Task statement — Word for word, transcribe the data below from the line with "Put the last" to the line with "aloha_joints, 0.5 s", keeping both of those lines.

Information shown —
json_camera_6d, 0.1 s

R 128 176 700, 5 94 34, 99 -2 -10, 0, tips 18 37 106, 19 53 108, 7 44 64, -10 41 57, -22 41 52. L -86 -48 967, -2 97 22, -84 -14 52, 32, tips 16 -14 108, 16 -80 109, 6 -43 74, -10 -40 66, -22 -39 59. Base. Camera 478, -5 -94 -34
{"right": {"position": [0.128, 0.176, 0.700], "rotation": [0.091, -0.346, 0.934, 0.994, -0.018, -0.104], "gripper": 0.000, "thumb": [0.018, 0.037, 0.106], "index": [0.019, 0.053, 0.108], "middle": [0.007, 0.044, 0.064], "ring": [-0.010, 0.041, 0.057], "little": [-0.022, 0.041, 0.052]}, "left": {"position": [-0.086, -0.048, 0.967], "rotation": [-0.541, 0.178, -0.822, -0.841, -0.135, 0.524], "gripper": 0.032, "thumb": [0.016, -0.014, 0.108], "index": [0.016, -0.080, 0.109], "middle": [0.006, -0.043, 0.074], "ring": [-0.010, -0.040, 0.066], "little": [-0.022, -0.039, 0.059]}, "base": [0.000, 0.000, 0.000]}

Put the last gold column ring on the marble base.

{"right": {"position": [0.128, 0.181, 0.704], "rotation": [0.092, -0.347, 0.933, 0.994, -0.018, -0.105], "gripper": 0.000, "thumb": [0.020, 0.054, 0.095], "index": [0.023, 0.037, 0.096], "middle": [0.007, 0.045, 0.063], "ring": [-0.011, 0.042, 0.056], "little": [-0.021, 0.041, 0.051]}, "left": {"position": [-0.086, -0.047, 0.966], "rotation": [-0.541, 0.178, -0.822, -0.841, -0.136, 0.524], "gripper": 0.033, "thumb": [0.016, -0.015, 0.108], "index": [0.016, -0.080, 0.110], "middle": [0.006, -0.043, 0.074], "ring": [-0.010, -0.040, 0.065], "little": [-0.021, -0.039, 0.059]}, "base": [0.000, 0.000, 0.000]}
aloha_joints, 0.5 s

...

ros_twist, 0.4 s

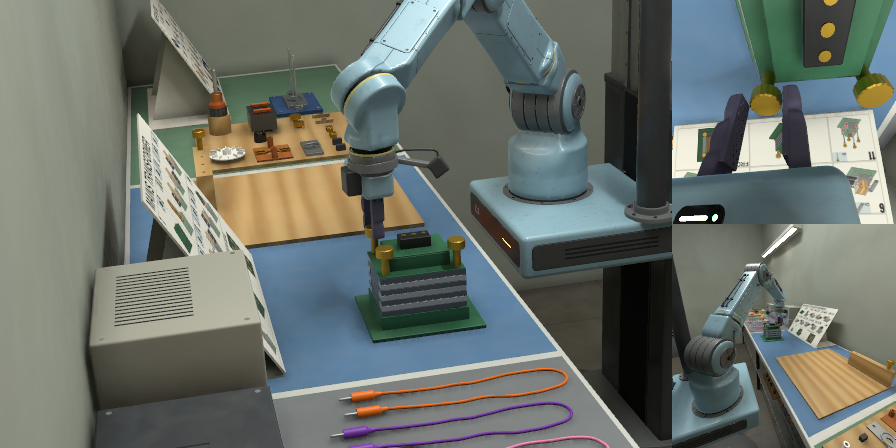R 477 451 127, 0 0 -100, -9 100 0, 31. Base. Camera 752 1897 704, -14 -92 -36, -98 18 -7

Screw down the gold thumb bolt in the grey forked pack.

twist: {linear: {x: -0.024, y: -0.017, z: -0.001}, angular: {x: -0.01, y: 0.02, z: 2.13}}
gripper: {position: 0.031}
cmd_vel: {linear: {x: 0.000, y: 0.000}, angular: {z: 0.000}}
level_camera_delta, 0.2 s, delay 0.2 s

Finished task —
Put the last gold column ring on the marble base.

{"right": {"position": [0.128, 0.181, 0.704], "rotation": [0.092, -0.347, 0.933, 0.994, -0.018, -0.105], "gripper": 0.000, "thumb": [0.020, 0.054, 0.095], "index": [0.023, 0.037, 0.096], "middle": [0.007, 0.045, 0.063], "ring": [-0.011, 0.042, 0.056], "little": [-0.021, 0.041, 0.051]}, "left": {"position": [-0.086, -0.047, 0.966], "rotation": [-0.541, 0.178, -0.822, -0.841, -0.136, 0.524], "gripper": 0.033, "thumb": [0.016, -0.015, 0.108], "index": [0.016, -0.080, 0.110], "middle": [0.006, -0.043, 0.074], "ring": [-0.010, -0.040, 0.065], "little": [-0.021, -0.039, 0.059]}, "base": [0.000, 0.000, 0.000]}
aloha_joints, 0.5 s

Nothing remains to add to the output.